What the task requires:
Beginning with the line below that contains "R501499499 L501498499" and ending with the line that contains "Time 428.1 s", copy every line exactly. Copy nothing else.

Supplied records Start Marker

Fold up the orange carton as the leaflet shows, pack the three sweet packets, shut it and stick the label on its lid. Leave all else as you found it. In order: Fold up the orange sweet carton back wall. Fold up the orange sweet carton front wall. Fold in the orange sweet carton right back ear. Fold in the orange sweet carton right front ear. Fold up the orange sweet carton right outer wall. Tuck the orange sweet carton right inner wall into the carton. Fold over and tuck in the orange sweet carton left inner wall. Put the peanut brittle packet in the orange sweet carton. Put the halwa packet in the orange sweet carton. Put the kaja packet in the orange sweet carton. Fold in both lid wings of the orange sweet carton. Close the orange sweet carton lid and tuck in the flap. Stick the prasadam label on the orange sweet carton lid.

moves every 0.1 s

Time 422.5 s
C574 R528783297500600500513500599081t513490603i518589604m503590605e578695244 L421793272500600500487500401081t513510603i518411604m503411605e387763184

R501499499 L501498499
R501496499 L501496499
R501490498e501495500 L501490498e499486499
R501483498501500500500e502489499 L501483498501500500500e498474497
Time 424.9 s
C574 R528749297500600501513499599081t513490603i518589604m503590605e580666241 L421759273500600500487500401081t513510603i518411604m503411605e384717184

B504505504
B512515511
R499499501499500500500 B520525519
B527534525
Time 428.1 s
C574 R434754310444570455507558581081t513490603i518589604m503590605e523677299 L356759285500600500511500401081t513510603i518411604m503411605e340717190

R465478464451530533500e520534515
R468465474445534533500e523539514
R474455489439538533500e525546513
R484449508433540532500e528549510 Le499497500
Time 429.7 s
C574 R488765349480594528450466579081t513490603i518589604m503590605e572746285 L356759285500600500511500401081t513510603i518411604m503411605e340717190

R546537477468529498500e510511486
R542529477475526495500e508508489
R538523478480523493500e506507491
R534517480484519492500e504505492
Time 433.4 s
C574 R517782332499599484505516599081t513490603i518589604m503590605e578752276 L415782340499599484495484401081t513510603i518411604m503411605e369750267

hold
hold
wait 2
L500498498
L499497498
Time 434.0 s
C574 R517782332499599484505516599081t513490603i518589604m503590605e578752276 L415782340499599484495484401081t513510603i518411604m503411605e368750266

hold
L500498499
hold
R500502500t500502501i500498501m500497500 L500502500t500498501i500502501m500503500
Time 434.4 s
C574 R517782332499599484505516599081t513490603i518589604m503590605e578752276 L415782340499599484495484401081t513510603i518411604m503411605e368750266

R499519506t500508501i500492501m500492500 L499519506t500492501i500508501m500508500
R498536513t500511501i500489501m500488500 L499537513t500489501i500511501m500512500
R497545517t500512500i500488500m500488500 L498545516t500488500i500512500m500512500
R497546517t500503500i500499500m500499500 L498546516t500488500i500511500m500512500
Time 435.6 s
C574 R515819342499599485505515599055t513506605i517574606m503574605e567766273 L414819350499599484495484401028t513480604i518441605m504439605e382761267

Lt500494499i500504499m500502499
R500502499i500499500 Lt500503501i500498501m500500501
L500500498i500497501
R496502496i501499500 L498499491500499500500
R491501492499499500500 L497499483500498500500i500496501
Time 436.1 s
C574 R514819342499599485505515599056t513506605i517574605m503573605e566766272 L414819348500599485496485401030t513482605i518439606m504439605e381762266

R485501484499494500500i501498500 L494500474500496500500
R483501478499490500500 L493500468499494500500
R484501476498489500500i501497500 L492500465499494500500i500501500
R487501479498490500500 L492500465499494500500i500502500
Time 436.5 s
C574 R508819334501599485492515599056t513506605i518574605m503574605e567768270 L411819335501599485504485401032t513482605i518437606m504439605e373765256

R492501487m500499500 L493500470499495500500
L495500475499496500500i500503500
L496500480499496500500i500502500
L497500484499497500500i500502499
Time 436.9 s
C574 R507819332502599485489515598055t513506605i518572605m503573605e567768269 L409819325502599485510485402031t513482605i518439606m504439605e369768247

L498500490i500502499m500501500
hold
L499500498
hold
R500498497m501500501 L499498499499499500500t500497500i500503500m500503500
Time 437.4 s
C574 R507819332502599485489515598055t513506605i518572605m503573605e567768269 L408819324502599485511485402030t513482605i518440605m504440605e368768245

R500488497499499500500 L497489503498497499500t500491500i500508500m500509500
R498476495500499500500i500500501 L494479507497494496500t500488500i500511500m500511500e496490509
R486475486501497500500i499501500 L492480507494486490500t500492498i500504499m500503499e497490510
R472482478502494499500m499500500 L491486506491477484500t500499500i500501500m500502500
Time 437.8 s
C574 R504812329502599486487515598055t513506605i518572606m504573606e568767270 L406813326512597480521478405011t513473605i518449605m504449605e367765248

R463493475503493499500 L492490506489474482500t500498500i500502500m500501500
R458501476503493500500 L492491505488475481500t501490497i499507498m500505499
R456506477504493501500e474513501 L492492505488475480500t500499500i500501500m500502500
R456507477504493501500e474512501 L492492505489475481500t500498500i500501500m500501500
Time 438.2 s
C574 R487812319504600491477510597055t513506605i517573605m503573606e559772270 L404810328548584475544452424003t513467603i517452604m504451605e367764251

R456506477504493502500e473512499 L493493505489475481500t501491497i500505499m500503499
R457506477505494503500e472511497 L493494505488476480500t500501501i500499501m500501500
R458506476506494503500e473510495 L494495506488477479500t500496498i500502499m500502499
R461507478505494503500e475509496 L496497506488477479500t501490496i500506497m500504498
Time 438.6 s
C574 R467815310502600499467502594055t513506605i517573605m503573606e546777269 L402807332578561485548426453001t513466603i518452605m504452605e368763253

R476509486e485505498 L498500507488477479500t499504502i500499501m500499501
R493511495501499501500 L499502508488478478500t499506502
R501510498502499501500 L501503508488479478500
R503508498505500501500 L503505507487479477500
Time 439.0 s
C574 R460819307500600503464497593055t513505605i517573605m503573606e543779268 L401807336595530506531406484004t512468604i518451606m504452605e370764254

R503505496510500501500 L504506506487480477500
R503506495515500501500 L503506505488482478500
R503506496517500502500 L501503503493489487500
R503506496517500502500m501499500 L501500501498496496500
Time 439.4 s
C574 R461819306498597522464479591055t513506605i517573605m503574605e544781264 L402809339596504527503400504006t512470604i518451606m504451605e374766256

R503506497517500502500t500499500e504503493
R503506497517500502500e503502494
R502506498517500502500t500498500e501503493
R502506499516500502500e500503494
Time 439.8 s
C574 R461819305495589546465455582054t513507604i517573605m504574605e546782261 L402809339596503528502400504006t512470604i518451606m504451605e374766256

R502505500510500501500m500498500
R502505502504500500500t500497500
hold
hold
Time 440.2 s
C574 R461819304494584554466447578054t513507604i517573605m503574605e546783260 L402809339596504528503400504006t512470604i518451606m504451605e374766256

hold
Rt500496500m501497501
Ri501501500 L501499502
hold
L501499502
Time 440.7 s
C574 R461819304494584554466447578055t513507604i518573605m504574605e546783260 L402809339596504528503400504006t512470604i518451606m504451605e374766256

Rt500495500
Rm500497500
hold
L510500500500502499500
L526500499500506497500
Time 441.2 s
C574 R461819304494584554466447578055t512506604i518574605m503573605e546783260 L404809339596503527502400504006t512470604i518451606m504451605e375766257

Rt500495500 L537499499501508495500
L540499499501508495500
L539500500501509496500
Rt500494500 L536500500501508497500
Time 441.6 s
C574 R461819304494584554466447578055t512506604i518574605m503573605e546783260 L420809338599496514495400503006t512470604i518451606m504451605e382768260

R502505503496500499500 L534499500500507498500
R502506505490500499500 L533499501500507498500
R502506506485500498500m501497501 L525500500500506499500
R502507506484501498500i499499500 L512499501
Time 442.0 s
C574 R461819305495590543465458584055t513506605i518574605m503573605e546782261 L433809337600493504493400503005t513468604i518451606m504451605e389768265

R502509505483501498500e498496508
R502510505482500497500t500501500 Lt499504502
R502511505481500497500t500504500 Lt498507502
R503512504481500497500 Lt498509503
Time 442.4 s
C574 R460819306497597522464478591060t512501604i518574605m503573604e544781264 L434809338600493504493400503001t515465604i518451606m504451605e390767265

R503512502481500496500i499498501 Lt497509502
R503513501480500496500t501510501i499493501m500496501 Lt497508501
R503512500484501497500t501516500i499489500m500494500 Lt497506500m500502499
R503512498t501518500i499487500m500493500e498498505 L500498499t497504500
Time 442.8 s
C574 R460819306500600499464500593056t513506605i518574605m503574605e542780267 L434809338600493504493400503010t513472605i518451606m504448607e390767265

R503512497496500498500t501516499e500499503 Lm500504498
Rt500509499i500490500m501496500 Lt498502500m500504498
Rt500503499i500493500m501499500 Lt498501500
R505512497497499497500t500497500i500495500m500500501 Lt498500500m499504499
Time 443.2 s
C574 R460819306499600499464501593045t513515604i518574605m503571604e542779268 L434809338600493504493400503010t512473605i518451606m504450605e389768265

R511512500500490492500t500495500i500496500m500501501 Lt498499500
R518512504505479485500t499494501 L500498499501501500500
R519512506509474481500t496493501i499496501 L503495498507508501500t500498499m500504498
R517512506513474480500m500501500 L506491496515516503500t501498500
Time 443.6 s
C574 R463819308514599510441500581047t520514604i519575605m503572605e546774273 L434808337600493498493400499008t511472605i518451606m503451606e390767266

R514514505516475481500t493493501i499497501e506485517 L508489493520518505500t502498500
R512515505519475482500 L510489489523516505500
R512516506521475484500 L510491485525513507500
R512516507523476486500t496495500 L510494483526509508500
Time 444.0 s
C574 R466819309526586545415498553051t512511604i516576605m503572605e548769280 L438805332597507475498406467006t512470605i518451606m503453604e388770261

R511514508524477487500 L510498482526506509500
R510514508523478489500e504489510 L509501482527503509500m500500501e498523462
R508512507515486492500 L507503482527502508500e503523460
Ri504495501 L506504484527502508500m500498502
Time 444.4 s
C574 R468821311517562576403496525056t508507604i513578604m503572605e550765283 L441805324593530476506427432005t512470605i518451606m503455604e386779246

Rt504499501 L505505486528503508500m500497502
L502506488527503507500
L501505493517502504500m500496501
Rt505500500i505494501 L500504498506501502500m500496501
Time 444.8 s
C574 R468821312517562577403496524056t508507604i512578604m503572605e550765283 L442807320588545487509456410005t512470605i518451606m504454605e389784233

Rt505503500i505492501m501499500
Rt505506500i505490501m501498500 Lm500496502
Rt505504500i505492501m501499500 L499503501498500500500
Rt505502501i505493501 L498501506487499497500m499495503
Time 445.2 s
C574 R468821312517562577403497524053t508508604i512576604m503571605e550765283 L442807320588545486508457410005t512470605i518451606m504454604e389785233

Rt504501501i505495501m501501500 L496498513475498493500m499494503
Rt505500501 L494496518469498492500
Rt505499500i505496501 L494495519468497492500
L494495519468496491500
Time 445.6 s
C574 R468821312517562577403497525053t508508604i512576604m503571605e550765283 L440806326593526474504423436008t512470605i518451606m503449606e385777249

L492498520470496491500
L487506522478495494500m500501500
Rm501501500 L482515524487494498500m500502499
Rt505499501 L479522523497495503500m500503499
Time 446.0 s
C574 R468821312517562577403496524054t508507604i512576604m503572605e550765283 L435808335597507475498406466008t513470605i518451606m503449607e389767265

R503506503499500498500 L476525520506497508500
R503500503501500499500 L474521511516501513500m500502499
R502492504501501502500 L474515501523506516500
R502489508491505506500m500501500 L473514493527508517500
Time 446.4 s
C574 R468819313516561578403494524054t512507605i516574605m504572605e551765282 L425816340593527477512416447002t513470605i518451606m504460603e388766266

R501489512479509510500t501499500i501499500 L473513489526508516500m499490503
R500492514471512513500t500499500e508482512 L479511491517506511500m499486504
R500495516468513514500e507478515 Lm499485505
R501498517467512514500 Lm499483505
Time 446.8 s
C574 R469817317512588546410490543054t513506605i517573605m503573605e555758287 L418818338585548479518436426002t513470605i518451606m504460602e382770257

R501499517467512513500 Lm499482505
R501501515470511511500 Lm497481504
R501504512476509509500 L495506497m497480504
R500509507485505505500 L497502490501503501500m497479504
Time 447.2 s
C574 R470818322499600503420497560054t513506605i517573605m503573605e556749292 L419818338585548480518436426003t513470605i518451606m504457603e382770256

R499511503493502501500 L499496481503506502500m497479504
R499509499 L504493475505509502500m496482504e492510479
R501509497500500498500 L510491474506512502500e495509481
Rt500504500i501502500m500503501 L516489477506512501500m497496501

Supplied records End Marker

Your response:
R501499499 L501498499
R501496499 L501496499
R501490498e501495500 L501490498e499486499
R501483498501500500500e502489499 L501483498501500500500e498474497
Time 424.9 s
C574 R528749297500600501513499599081t513490603i518589604m503590605e580666241 L421759273500600500487500401081t513510603i518411604m503411605e384717184

B504505504
B512515511
R499499501499500500500 B520525519
B527534525
Time 428.1 s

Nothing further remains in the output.